Parker Poe’s executive team and several of its attorneys spent the full two days learning side-by-side with other participants.
“A process like Legal Lean Sigma where we can step back, invest some time up front, get to the root causes of inefficiency, and really in a systematic way rethink how we’re delivering services is the best way for us to improve,” said Jim King, Parker Poe’s chief operating officer. “It really has to be a conscious, intentional effort that gets at the whole process from beginning to end.”
Part of what made the course so practical is that participants worked through one of their actual business processes over the two days. The Parker Poe group included a cross-functional management team focused on integrating new attorneys and staff.
“That sounds like an internal process, but in reality it’s about the clients too,” Jim said. “The better we do integrating new attorneys into our firm, the better they can serve clients. We tried to approach it from not just our internal perspective but from a client perspective.”

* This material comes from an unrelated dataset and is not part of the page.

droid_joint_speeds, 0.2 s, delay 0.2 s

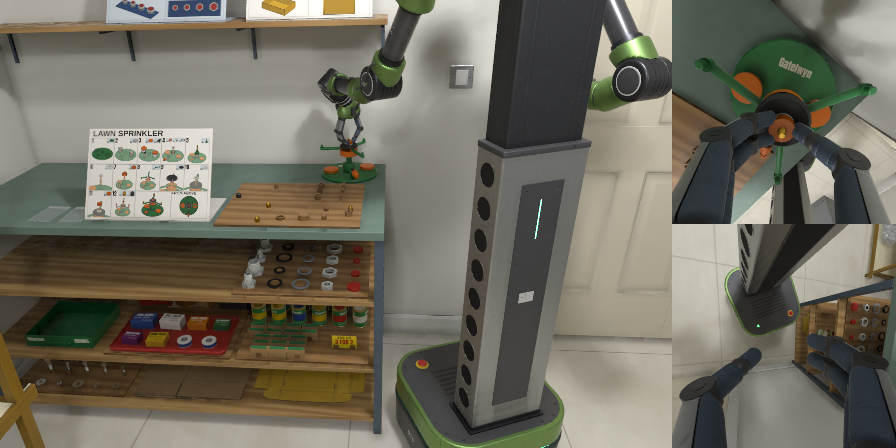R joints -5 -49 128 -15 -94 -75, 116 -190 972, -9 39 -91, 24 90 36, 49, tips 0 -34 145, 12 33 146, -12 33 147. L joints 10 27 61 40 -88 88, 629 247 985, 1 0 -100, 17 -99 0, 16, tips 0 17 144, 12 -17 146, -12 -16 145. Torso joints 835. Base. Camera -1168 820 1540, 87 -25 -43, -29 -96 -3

Jim said as Parker Poe uses what it learned to improve processes, the firm will continue asking clients for feedback to make sure the changes benefit them. This type of collaborative approach has been strengthened over the past three years through “The Path,” the firm’s annual initiative that deepens relationships integral to client development. The path this year had a focus called “TeamUP,” and the Legal Lean Sigma course was a signature part of it.
“From an in-house counsel perspective, the fact that Parker Poe offered and provided this opportunity is immensely valuable to us as an organization,” said Cliff Bourke of Southeastern Freight Lines. “What Parker Poe is doing is taking that customer service and that client service to another level.”